イタリア復活の予感。 | 徒然に。

徒然に。

思ったことを気ままに。

 2大会続けてワールドカップ出場を逃したイタリア代表ですが、ユース年代では近年着実に成果が出ているようです。

 U17ユーロでは、今日行われるイタリア対ポルトガルの決勝も合わせれば、ここ5大会で3回決勝に進出しています。

 U19ユーロは、まだ2024年は行われていませんが、2023年は優勝で、2022年は4位です。

 5年後くらいから、イタリアの黄金時代が来そうな気がします。

 そのことは、U17ユーロ準決勝のハイライトを見て、強く感じました。

 

 

 普段サッカー動画を見るときは「コーチに活かせるネタが落ちてないかな」という意識です。純粋におもしろいなと思うことはほとんどないです。

 ですが↑は純粋にサッカーが楽しんで見てしまいました。

 というのは、イタリアU17には、多彩な攻め方があるのです。

 具体的には、サイドからはクロスがありそこでも純粋に楽しめますし、オーバーラップ(もしくはインナーラップ)をしっかりやるシーンがあり、そういったコンビネーションも楽しめます。さらにドリブルでの仕掛けもあります。

 中央からは、縦へのスルーパスを狙い、そこでいい形でボールを持てれば、どんどんドリブルで仕掛けてシュートまでいきます。相手がこなければドリブルで運びますし、ロングシュートを狙います。

 なにか、戦術的に多彩なパターンをやっているんだろうなということが、わかる気がするのです。

 イタリアのサッカーは戦術的と言われます。

 私は今のイタリアの育成年代は、昔のように守備ではなくて攻撃戦術を徹底的にやっているのではないかと思いました。

 そうしましたら、案の定といいますか、↓を発見しました。

 マウリツィオ・ビシディ(イタリア代表育成年代統括コーディネーター)インタビューです。

 

 

 以前は戦術トレーニングも、プレッシングとかラインコントロールとか、守備の局面ばかりだった。しかし幸運なことにグアルディオラをはじめとする先駆的な指導者たちのおかげで、近年は後方からのビルドアップやラスト30mでの崩しといった攻撃にフォーカスしたトレーニングに注目が集まり、育成年代でも積極的に行われるようになってきた。攻撃に関わる戦術トレーニング(技術を高めるシチュエーショントレーニングという側面も持っている)が増えたことで、テクニック、そして攻撃的なメンタリティという観点から見た向上の機会は、従来と比べて明らかに増えてきた。攻撃的なポジションはもちろんDFやGKにとっても同じことが当てはまる。

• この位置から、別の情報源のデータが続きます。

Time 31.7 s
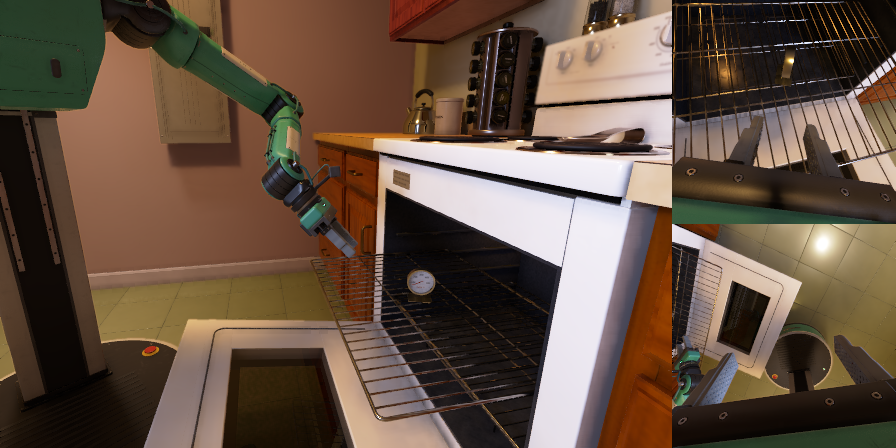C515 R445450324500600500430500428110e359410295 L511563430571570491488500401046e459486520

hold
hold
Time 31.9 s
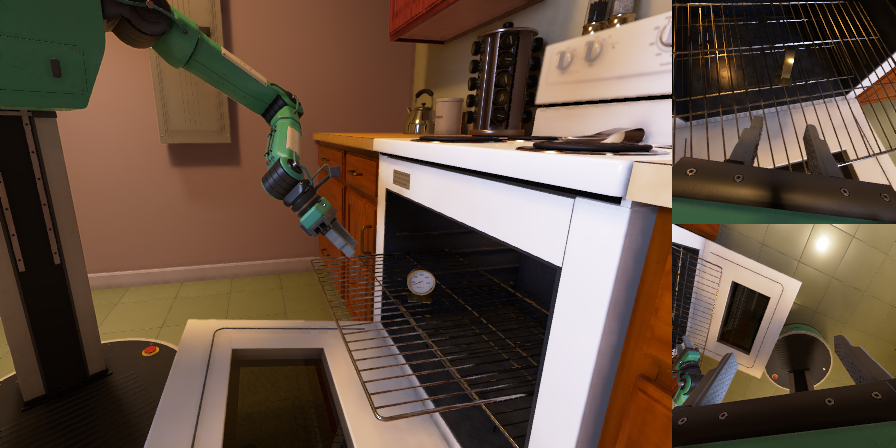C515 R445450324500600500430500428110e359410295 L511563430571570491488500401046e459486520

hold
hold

それが代表レベルでのパフォーマンスにも反映されていることは確かだね。私の下で各年代の代表を率いている監督たちも、トレーニングでは基本的に攻撃のエクササイズしかやらない。

 ただ、イタリアU17で私が一番びっくりしたのは、戦術的なところではなくて、実は「技術」の部分です。

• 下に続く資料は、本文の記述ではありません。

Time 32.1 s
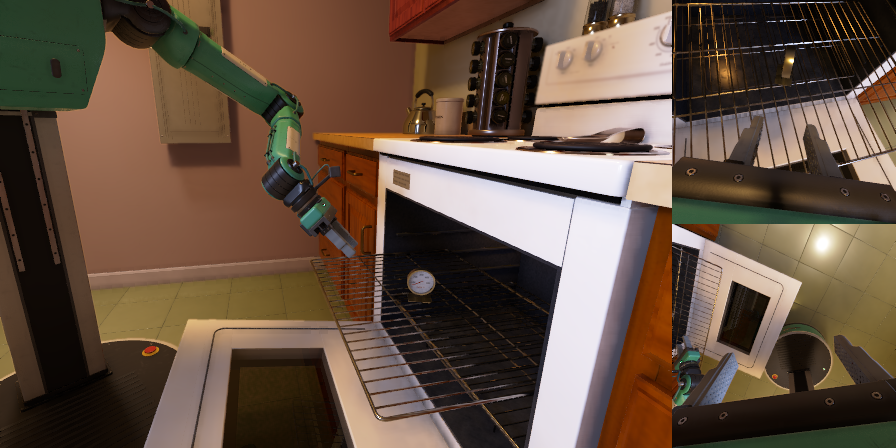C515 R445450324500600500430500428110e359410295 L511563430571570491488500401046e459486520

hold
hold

 ロベルトバッジョやシニョーリ、ゾラやデルピエロ、トッティなど、2005年くらいまでは世界的にうまい選手はイタリアにたくさんいました。

 ですがその後、イタリア人の技術レベルは、明らかに世界一線級とは言えなくなったと思います。

 ですがイタリアU17の選手たちは、総じてボール扱いがめちゃくちゃうまいのです。

 私は上記インタヴューの言葉の中に一つのヒントがあるのではないかなと思いました。

もう1つは、トレーニングメソッド上の問題だ。近年、サッカーの技術は試合の中で実際に直面するシチュエーションを再現するトレーニングによってしか向上できない、という考え方が広く支持されるようになってきている。これは、ドリル形式の技術トレーニングはまったく有効ではないという考えに繋がってくる。テクニックをピッチ上の状況から抜き出してそれだけを鍛えることには意味がない、したがって相手のいない技術トレーニングは無用だ、というわけだ。しかし私はそれに全面的には同意することはできない。ドリル形式の技術トレーニングにも特定の有効性はあると考えているからだ。イタリアの場合、もともとチームとしての戦術トレーニングが多かったところに、ドリル形式の技術トレーニングは無用だという考え方が重なったことで、技術を高める機会はさらに少なくなっていった。もちろんシチュエーショントレーニングの中でも技術は鍛えられるが、特定の技術を高める方向には働かない。

 イタリア育成年代の総括者がこう語っているので、イタリア育成年代では近年ドリル形式の練習をやっているのだと思います。

 イタリアらしいなと思ったのは、↓です。

 

 

 中央をコーンドリブルしてシュートをまずやります。

 ここにドリル形式の練習があります。

 連続してサイドからもコーンドリブルをして、クロスを上げてシュートするのも組み合わせています。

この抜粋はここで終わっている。